2. The vswitch0 for each ESXi server is connected to 2 physical NICs.

3. The switch ports connecting all ESXi servers are trunked to the same VLANs 1, 2, 3, and 4.

4. I have test VMs running on each ESXi server.

5. Whenever I configure the VMs onto VLANs 1, 2, and 3 portgroups - they are all able to communicate with each other.

6. Whenever I configure VMs onto VLAN 4 portgroup, only VMs on ESXi servers A and C can communicate.

7. I have removed and re-added VLAN 4 to ESXi server B using the web UI and CLI (and rebooted after each removal/re-add): still no success.

8. HOWEVER, when I configure ESXi server B's management portgroup to VLAN4, this physical ESXi B server is able to ping VMs on ESXi A and ESXi C - and, VMs on ESXi A and ESXi C can ping the physical ESXi B: proving VLAN4 is working on the physical ports used by ESXi B.

9. I have also executed "Reset System Configuration" under "System Customization" at the DCUI, then re-configured and performed testing as above (getting same results).

QUESTION: What else can I troubleshoot to figure out why the VLAN 4 portgroup on ESXi B won't work.

Avatar of Andrew Hancock (VMware vExpert PRO / EE Fellow/British Beekeeper)
Andrew Hancock (VMware vExpert PRO / EE Fellow/British Beekeeper)
Flag of United Kingdom of Great Britain and Northern Ireland image

I would look at physical configuration of the network switches and compare with all configurations of ESXi hosts
Avatar of waltforbes

ASKER

This is exactly what I did with the network engineers.
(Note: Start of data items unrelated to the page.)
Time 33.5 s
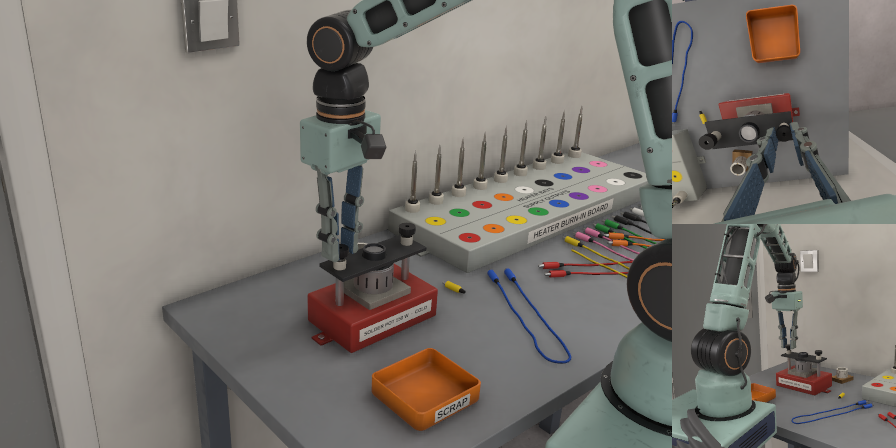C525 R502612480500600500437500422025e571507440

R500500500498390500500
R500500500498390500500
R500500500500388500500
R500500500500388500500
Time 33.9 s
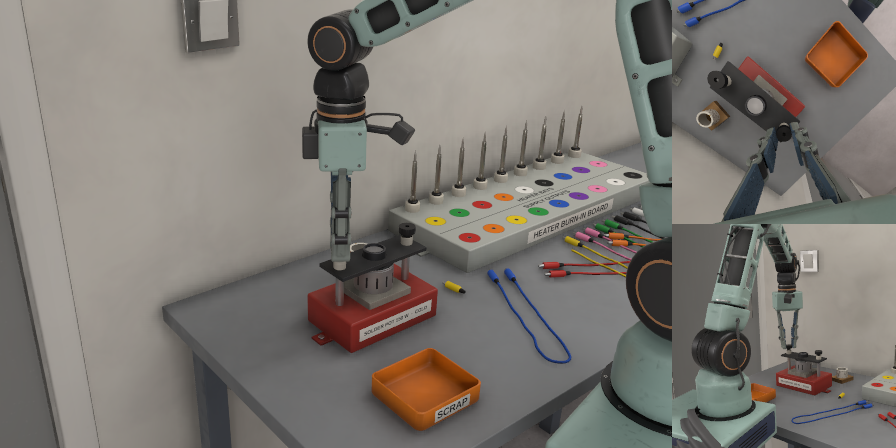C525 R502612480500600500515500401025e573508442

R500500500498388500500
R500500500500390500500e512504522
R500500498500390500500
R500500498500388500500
I made them show me the configuration --- the ports are identically configured.

Many thanks for the suggestion though.
Also consider that when the ESXi B's management port is configured on VLAN 4, it can ping virtual machines (using a VLAN4 portgroup) on other ESXi hosts, and those VMs can ping the address of [physical] ESXi B also. So VLAN 4 is working on the physical switch ports used by ESXi B.

Yes....quite the mystery!
Something is misconfigured

Take a few days away from the issue we have sat for two weeks with network issues and printed out all configurations and gone through line by line checking and found errors!
I agree, Andrew! I will. Thank you so much.
Hi,

yes it should definetely be an issue in configuration, either ESX or physical switches
a few checks :
- VM portgroup for vlan 4 is finely tagged in ESX B
- and whole vswitch configuration is exactly the same between the 3 ESX
- check vlan on physical switches, also native vlan, as I don't know what you're tagging or not
- ...and other physical port configuration options

My first checks are VM portgroup and vswitch because as you said, from the physical switch ports perspective, it seems vlan 4 is working on ESX B....
Can you post the IP config for each server, please?
@Mr Tortu(r)e: Where do I check for fine tags? I've not used tagging before. Only me is working on these 3 standalone ESXi servers: they are brand new installations with only test VMs. This exercise is to prep the physical boxes, making sure everythingabout the network is working.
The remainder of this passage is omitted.